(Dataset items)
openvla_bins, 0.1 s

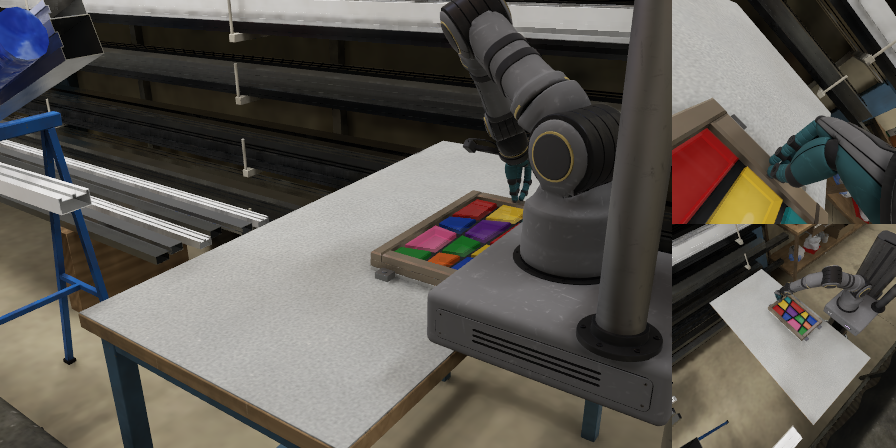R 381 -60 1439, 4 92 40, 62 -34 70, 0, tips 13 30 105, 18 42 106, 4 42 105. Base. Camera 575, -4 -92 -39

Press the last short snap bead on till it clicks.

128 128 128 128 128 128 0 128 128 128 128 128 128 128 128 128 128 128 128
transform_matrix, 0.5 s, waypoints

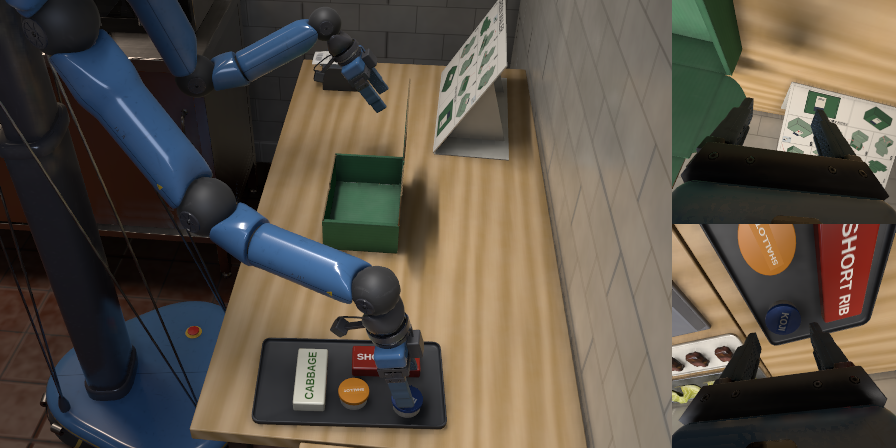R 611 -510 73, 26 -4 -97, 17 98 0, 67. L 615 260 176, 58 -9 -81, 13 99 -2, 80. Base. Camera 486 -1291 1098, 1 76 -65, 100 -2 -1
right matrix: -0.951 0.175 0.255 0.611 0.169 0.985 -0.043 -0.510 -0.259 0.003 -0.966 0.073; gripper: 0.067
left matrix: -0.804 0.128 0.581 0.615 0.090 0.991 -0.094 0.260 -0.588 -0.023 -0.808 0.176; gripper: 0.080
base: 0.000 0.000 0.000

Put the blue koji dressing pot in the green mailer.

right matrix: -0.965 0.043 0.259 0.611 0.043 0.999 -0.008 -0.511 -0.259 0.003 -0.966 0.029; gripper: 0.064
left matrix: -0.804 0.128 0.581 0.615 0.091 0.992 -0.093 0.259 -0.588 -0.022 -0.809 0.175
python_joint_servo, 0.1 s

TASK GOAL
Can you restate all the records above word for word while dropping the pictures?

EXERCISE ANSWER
openvla_bins, 0.1 s

R 381 -60 1439, 4 92 40, 62 -34 70, 0, tips 13 30 105, 18 42 106, 4 42 105. Base. Camera 575, -4 -92 -39

Press the last short snap bead on till it clicks.

128 128 128 128 128 128 0 128 128 128 128 128 128 128 128 128 128 128 128
transform_matrix, 0.5 s, waypoints

R 611 -510 73, 26 -4 -97, 17 98 0, 67. L 615 260 176, 58 -9 -81, 13 99 -2, 80. Base. Camera 486 -1291 1098, 1 76 -65, 100 -2 -1
right matrix: -0.951 0.175 0.255 0.611 0.169 0.985 -0.043 -0.510 -0.259 0.003 -0.966 0.073; gripper: 0.067
left matrix: -0.804 0.128 0.581 0.615 0.090 0.991 -0.094 0.260 -0.588 -0.023 -0.808 0.176; gripper: 0.080
base: 0.000 0.000 0.000

Put the blue koji dressing pot in the green mailer.

right matrix: -0.965 0.043 0.259 0.611 0.043 0.999 -0.008 -0.511 -0.259 0.003 -0.966 0.029; gripper: 0.064
left matrix: -0.804 0.128 0.581 0.615 0.091 0.992 -0.093 0.259 -0.588 -0.022 -0.809 0.175
python_joint_servo, 0.1 s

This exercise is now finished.